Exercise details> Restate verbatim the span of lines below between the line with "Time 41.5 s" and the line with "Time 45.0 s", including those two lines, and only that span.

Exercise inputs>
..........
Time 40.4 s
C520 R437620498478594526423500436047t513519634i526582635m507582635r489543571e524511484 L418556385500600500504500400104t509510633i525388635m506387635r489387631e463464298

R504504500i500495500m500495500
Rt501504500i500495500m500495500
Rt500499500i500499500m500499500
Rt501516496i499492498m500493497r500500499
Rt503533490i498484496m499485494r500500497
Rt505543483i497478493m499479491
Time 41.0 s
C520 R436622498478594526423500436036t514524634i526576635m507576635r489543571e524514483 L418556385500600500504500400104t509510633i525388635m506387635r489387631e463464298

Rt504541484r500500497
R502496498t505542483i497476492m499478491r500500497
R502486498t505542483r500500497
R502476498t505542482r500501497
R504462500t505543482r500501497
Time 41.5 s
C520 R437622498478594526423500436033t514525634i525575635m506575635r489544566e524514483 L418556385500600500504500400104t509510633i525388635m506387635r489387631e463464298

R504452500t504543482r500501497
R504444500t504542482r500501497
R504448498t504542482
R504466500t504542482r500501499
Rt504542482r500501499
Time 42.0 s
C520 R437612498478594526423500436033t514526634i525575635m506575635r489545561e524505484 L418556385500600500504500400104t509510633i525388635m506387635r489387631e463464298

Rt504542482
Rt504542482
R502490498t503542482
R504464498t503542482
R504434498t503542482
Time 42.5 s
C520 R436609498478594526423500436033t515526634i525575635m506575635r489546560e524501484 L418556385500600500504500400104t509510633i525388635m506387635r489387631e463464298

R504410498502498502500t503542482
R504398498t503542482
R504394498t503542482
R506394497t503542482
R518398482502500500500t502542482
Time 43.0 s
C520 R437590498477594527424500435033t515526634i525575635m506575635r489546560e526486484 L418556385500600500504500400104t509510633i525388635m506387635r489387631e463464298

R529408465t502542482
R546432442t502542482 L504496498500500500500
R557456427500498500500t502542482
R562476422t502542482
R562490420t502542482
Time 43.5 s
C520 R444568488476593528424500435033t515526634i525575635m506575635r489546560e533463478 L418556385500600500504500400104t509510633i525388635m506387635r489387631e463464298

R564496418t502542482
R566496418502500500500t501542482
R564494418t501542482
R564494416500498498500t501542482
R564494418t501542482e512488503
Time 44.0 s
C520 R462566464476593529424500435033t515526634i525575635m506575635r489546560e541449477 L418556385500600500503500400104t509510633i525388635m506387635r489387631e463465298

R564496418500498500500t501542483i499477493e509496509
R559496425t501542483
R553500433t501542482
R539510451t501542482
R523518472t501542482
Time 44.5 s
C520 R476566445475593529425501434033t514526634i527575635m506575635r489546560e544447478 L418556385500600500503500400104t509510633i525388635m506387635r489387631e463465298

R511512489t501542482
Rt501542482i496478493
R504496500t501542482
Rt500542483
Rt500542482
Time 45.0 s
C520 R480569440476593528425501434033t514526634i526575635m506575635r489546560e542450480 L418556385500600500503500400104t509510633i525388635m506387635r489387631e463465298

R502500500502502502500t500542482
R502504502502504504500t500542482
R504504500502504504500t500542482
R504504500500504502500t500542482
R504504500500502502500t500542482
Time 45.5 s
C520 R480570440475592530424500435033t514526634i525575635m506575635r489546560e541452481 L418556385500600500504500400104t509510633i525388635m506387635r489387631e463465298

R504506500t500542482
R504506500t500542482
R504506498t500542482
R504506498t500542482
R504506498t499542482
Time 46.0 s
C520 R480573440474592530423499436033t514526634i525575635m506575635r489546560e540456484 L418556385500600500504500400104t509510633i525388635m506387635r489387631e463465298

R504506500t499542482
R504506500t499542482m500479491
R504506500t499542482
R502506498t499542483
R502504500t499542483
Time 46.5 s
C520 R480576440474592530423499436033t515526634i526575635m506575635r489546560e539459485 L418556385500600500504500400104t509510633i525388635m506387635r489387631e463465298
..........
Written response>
Time 41.5 s
C520 R437622498478594526423500436033t514525634i525575635m506575635r489544566e524514483 L418556385500600500504500400104t509510633i525388635m506387635r489387631e463464298

R504452500t504543482r500501497
R504444500t504542482r500501497
R504448498t504542482
R504466500t504542482r500501499
Rt504542482r500501499
Time 42.0 s
C520 R437612498478594526423500436033t514526634i525575635m506575635r489545561e524505484 L418556385500600500504500400104t509510633i525388635m506387635r489387631e463464298

Rt504542482
Rt504542482
R502490498t503542482
R504464498t503542482
R504434498t503542482
Time 42.5 s
C520 R436609498478594526423500436033t515526634i525575635m506575635r489546560e524501484 L418556385500600500504500400104t509510633i525388635m506387635r489387631e463464298

R504410498502498502500t503542482
R504398498t503542482
R504394498t503542482
R506394497t503542482
R518398482502500500500t502542482
Time 43.0 s
C520 R437590498477594527424500435033t515526634i525575635m506575635r489546560e526486484 L418556385500600500504500400104t509510633i525388635m506387635r489387631e463464298

R529408465t502542482
R546432442t502542482 L504496498500500500500
R557456427500498500500t502542482
R562476422t502542482
R562490420t502542482
Time 43.5 s
C520 R444568488476593528424500435033t515526634i525575635m506575635r489546560e533463478 L418556385500600500504500400104t509510633i525388635m506387635r489387631e463464298

R564496418t502542482
R566496418502500500500t501542482
R564494418t501542482
R564494416500498498500t501542482
R564494418t501542482e512488503
Time 44.0 s
C520 R462566464476593529424500435033t515526634i525575635m506575635r489546560e541449477 L418556385500600500503500400104t509510633i525388635m506387635r489387631e463465298

R564496418500498500500t501542483i499477493e509496509
R559496425t501542483
R553500433t501542482
R539510451t501542482
R523518472t501542482
Time 44.5 s
C520 R476566445475593529425501434033t514526634i527575635m506575635r489546560e544447478 L418556385500600500503500400104t509510633i525388635m506387635r489387631e463465298

R511512489t501542482
Rt501542482i496478493
R504496500t501542482
Rt500542483
Rt500542482
Time 45.0 s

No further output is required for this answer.